In Brüssel fand am Montag ein Sonderrat der in den EU-Staaten für Energie zuständigen Minister statt. Jahnatek wollte danach noch Gespräche mit Vertretern des russischen Gasmonopolisten Gazprom sowie der ukrainischen Naftogaz führen.
Scharfer Protest aus Wien
Österreich protestiert gegen die
Wiederinbetriebnahme. Umweltminister Nikolaus Berlakovich (V) schickte
Protestbriefe an seinen slowakischen Amtskollegen sowie an
EU-Umweltkommissar Stavros Dimas. Wirtschaftsminister Reinhold Mitterlehner
(V) forderte die EU-Kommission auf, "Maßnahmen und Schritte" dagegen
einzuleiten. Als solche nannte Mitterlehner in Brüssel eine Sachprüfung und
ein Vertragsverletzungsverfahren gegen die Slowakei, das bis zu einer Klage
vor dem EU-Gerichtshof (EuGH) gehen könnte. Auch Deutschlands
Wirtschafts-Staatssekretär Peter Hintze kritisierte die slowakischen Pläne
als "EU-rechtswidrige Praxis".
Angesichts des Energienotstands wegen der Gas-Krise hatte die Regierung in Bratislava am Samstagabend beschlossen, den erst mit Jahresende abgeschalteten zweiten Reaktor der Anlage V-1 in Bohunice wieder hochzufahren. Die Abschaltung beider Reaktorblöcke sowjetischer Bauart dort war eine Bedingung für den EU-Beitritt der Slowakei. 2006 war der erste Reaktor abgeschaltet worden. Die EU-Kommission hat die Slowakei gewarnt, ein erneutes Hochfahren des Ende 2008 abgeschalteten Reaktors würde gegen EU-Recht verstoßen.

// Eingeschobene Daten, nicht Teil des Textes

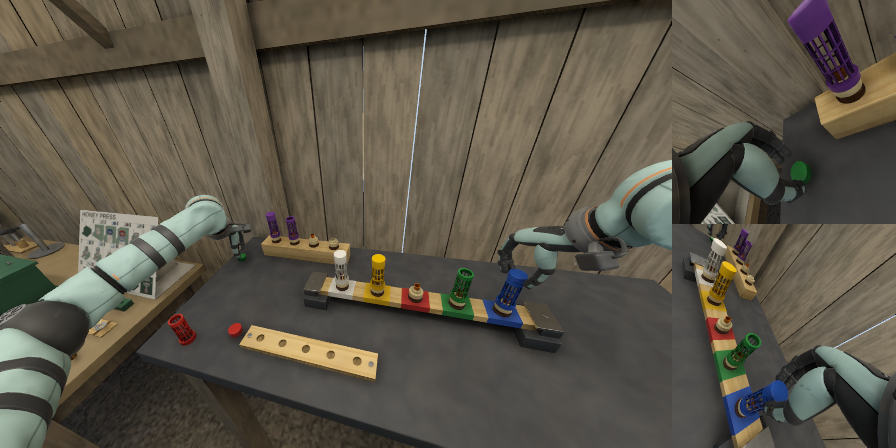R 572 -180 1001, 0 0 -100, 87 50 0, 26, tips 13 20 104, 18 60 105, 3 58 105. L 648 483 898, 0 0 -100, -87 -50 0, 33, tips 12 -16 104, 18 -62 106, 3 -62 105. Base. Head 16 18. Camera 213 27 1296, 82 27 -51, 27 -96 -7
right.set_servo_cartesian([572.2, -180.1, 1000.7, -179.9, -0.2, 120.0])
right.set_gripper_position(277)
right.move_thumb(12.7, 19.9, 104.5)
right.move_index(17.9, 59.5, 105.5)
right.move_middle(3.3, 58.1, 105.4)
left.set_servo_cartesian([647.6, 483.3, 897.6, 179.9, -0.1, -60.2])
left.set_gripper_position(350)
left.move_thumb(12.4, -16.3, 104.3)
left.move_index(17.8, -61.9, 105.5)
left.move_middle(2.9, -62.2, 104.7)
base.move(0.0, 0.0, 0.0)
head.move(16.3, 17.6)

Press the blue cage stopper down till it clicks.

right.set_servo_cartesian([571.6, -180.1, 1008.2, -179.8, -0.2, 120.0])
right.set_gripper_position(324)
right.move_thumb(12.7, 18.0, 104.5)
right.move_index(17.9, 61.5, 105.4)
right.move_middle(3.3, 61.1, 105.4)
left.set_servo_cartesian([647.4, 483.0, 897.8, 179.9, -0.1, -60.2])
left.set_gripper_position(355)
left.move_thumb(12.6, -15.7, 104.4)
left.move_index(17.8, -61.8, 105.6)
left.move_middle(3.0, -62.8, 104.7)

Österreich habe die von der Slowakei geltend gemachte Notlage im EU-Ministerrat hinterfragt, so Mitterlehner. So sei als Argument von Bratislava nachgeschoben worden, dass ein Kohlekraftwerk abgebrannt sei. Dies lasse die Argumentation "in einem bemerkenswerten Licht erscheinen". Aus Statistiken der Slowakei gehe hervor, dass der Stromverbrauch auch in den ersten Jänner-Tagen unter dem Verbrauch des letzten Jahres gelegen sei. Mitterlehner: "Daher kann man unserer Meinung nach diese Notsituation nur sehr schwer argumentieren."
Vonseiten Bundeskanzler Faymanns hieß es in einer Aussendung, für den Fall, dass die Vereinbarung über das Ende des Gaslieferstopps nicht halte, habe Fico zugesagt, Faymann und alle weiteren europäischen Staats- und Regierungschefs rechtzeitig über weitere Schritte zu verständigen. Darüber hinaus sei dem Kanzler zugesagt worden, dass Österreich noch am Montag einen Experten nach Bohunice entsenden könne.